As a rule, the slow ray (having a larger effective refractive index) is oriented in the Northwest-Southeast direction with respect to the polarizer and analyzer. Insertion of the first-order compensation plate (either before the specimen but after the polarizer or after the specimen but before the analyzer) to the light path will add the optical path difference (550 to 580 nanometers) to all optical paths in the microscope viewfield. The background, which is totally dark when an optical path difference of zero prevails (as is the case in crossed polarizers without a compensation plate), now appears magenta or red color, which is often termed Red I or first-order red. If the slow ray emanating from the specimen has a vibration vector that is parallel to the slow ray of the full-wave plate, the wavelength differences will add and a higher polarization color will appear. This effect is termed additive. In cases where the direction of the specimen and the full-wave plate slow rays are oriented at 90-degree angles to each other, wavelength differences will subtract and a lower polarization color will result (known as a subtractive effect). Rotation of the specimen by 90-degrees on the circular stage should confirm the identification of fast and slow rays.
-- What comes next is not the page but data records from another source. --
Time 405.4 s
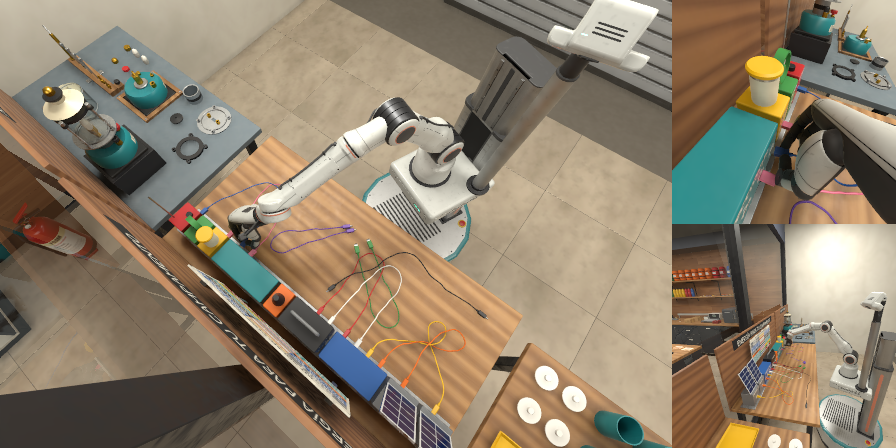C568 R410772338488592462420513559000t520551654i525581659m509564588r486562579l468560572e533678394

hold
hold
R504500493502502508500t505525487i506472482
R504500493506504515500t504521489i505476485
As discussed above, the construction of most compensation plates assures that the long dimension of the plate is oriented Northwest-Southeast with respect to the microscope polarizer and analyzer vibration directions. The fast ray vibration direction is most often placed parallel to the compensation plate frame long axis (length), resulting in the slow ray vibration direction being oriented across the width or short axis. Therefore, when the compensation plate is placed between crossed polarizers, the fast ray vibration direction is Northwest-Southeast, while that of the slow ray is Northeast-Southwest. When a full-wave compensation plate is placed between the polarizers, the distinctive magenta color observed lies at the boundary between first and second order retardation colors. Other plates, such as a mica or gypsum plate, will produce lesser or varying degrees of retardation, depending upon the plate design. The mica plate yields an optical path difference of 140-155 nanometers (depending upon the manufacturer), while the quartz wedge produces a wide range of retardation values.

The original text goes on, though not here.